Historical Nanochat
Time-locked language models trained on pre-cutoff historical texts using Karpathy's nanochat pipeline. Exploring whether small models trained exclusively on period texts can reproduce the linguistic patterns of their era.
- 65GB historical text corpus across multiple eras
- Time-locked training methodology (no future-leaked text)
- RTX 3090 local training pipeline
- Parquet-based shard management
Activity Timeline
- Training outcomes reviewed via 5-model multi-agent analysis; GPT Max decision framework documented.
Multi-agent review (Opus, GPT Max, GPT Council, GPT Pro, Opus 4.7) of nanochat training results. Key output: cost-tiered skill selection framework distinguishing GPT Max (13×, high-stakes disagreement) from codex-council (5×, initial lookups).
- ChatGPT Pro MCP: better-playwright selected; 2 critical issues found in code review.

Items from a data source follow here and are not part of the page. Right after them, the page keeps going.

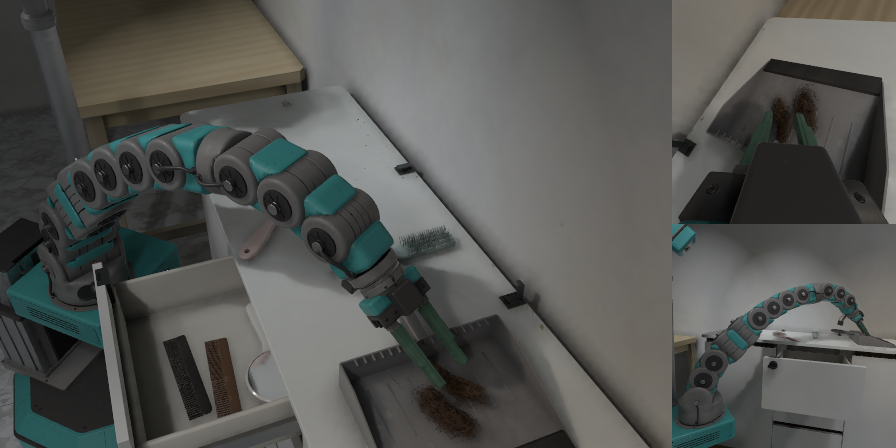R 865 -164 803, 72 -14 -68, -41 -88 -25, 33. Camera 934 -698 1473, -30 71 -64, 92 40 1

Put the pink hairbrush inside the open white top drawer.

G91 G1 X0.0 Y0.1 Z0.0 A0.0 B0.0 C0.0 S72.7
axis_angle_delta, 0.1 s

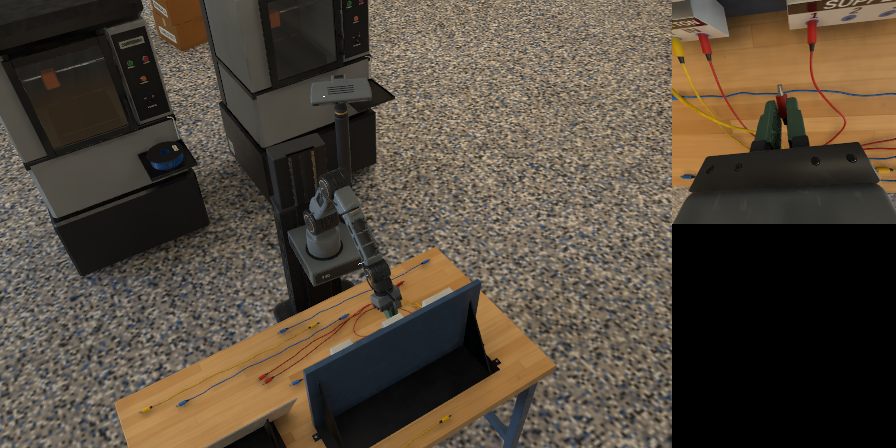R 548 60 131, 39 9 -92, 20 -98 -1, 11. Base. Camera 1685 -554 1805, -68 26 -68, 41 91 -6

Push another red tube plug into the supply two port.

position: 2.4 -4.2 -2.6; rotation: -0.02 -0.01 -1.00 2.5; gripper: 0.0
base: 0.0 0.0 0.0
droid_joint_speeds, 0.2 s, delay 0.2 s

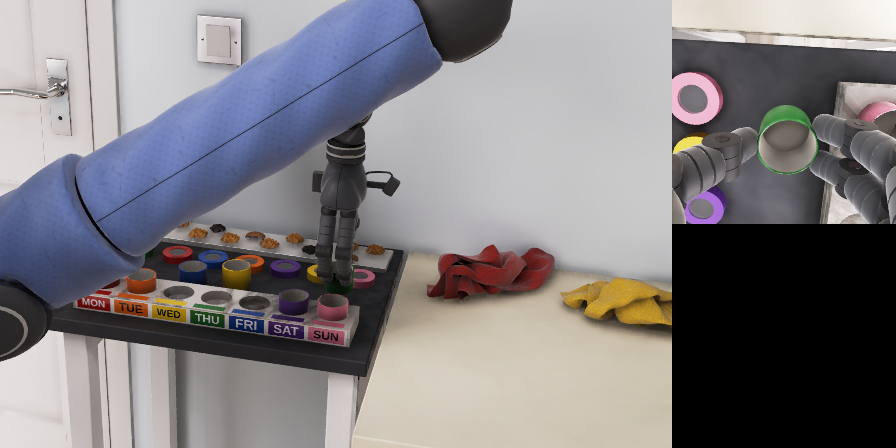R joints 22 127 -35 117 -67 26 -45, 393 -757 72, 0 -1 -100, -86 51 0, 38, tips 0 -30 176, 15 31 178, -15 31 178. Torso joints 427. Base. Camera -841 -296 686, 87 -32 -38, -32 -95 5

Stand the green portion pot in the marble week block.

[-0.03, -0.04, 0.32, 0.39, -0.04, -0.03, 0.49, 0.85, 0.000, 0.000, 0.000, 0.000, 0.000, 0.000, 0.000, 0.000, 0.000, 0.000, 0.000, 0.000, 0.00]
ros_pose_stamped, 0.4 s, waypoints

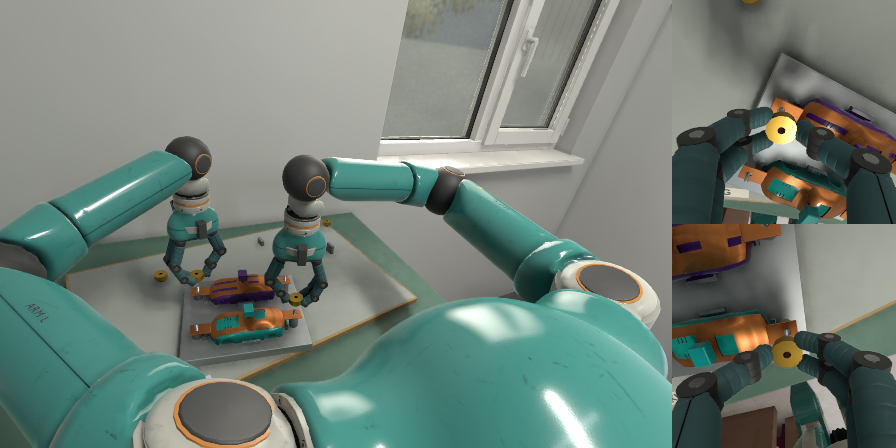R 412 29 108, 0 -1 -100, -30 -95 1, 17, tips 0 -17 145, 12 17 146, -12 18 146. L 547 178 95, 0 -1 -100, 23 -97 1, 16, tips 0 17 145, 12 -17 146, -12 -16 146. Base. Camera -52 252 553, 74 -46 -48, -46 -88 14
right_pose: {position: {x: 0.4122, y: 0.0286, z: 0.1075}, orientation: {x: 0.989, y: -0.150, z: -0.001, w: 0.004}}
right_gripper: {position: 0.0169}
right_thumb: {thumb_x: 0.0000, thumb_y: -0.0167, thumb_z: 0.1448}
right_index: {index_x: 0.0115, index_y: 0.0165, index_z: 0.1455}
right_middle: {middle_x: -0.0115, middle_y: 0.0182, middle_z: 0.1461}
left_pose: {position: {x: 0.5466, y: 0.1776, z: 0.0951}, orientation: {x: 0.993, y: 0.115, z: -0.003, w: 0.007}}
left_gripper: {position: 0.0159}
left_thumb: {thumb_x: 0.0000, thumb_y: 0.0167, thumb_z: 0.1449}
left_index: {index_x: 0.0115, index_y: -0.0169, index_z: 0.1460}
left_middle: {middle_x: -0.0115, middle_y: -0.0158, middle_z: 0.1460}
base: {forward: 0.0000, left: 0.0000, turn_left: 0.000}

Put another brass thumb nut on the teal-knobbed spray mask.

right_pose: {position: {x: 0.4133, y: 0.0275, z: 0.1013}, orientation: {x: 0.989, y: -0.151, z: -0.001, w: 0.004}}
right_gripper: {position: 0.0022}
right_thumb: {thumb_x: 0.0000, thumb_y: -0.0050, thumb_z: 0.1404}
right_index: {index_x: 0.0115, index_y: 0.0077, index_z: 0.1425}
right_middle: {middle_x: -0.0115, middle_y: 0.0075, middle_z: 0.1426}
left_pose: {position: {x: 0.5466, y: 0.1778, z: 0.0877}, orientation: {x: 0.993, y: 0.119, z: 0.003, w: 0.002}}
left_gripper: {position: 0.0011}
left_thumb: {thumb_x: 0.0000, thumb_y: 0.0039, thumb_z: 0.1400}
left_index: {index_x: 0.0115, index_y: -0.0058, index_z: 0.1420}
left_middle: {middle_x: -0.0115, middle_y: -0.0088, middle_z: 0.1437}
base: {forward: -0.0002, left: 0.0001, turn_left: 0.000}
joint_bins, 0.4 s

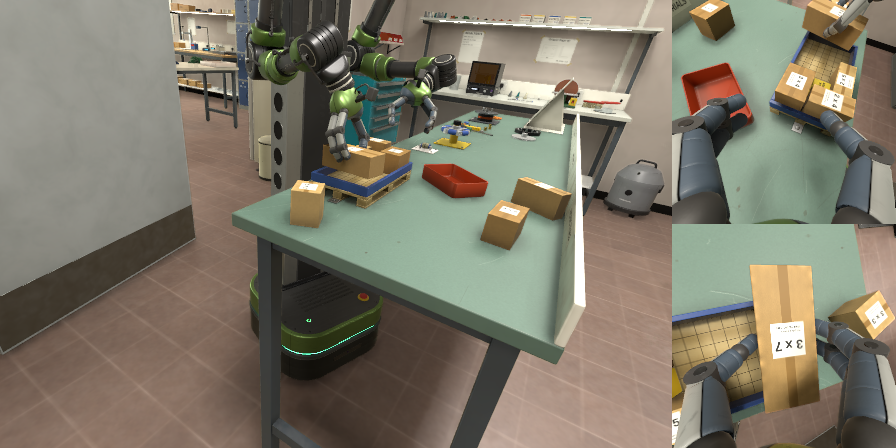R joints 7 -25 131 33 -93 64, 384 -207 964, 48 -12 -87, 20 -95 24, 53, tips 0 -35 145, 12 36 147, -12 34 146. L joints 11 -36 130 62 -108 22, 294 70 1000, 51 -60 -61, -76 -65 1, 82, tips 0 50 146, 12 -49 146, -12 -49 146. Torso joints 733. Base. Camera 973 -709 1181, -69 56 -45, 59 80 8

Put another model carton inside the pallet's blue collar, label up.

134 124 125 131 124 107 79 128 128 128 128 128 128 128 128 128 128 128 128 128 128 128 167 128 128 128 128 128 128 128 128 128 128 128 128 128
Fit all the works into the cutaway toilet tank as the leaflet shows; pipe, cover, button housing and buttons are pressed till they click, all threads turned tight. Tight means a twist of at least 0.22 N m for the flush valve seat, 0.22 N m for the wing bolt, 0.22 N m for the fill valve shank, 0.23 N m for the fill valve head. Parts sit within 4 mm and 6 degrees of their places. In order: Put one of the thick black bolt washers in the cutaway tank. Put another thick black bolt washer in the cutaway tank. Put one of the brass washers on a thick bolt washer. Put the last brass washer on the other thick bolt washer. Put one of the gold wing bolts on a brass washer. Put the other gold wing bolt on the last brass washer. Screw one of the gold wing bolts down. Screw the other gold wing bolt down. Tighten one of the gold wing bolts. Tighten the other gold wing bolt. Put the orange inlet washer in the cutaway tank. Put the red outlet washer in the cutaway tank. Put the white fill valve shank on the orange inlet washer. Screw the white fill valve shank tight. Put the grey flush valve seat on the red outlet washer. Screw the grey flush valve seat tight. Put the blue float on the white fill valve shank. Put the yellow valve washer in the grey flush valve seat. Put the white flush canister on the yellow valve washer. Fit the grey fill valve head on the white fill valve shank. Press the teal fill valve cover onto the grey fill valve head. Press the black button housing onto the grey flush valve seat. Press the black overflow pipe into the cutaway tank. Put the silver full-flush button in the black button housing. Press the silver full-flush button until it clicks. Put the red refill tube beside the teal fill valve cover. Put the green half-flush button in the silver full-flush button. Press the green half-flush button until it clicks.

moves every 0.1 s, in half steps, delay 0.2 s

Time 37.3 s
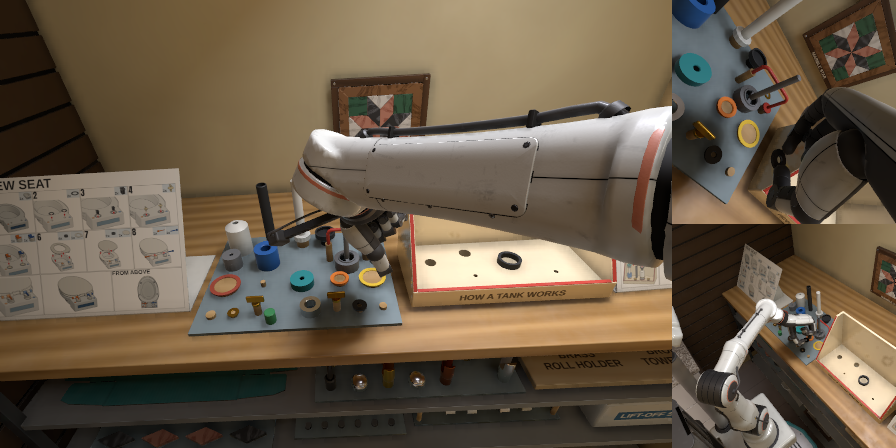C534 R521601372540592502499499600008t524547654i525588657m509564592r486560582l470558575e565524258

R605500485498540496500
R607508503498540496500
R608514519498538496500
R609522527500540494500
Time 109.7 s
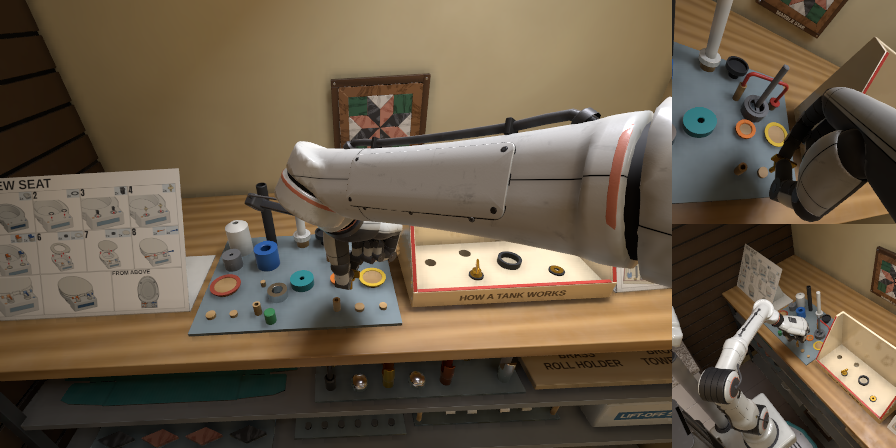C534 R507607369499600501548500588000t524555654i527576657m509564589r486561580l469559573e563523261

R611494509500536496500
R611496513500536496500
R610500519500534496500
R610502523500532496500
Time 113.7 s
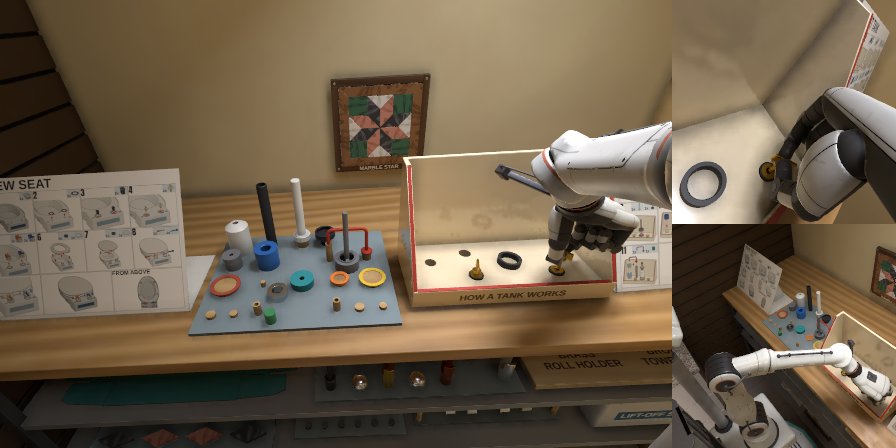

Orphaned tab memory leak and missing transport retry logic identified. Stepped timeout architecture designed (30–120 min). Fixes specified, pending implementation.
- ChatGPT Pro MCP server built for browser-based GPT-5.4 Pro access; two critical bugs block production use.
Three-layer completion detection with timeout polling implemented. Architecture validated clean by code review. Blocking issues: page leak from orphaned Chromium tabs, no retry on transport failure.
- ChatGPT Pro Browser MCP built; critical resource leaks found; 499GB data migration completed.
MCP server enables GPT-5.4 Pro via browser automation. Code review identified page leak (Chromium tabs never closed) and missing retry logic for dropped responses. Training data migrated from Windows NTFS to native Linux ext4.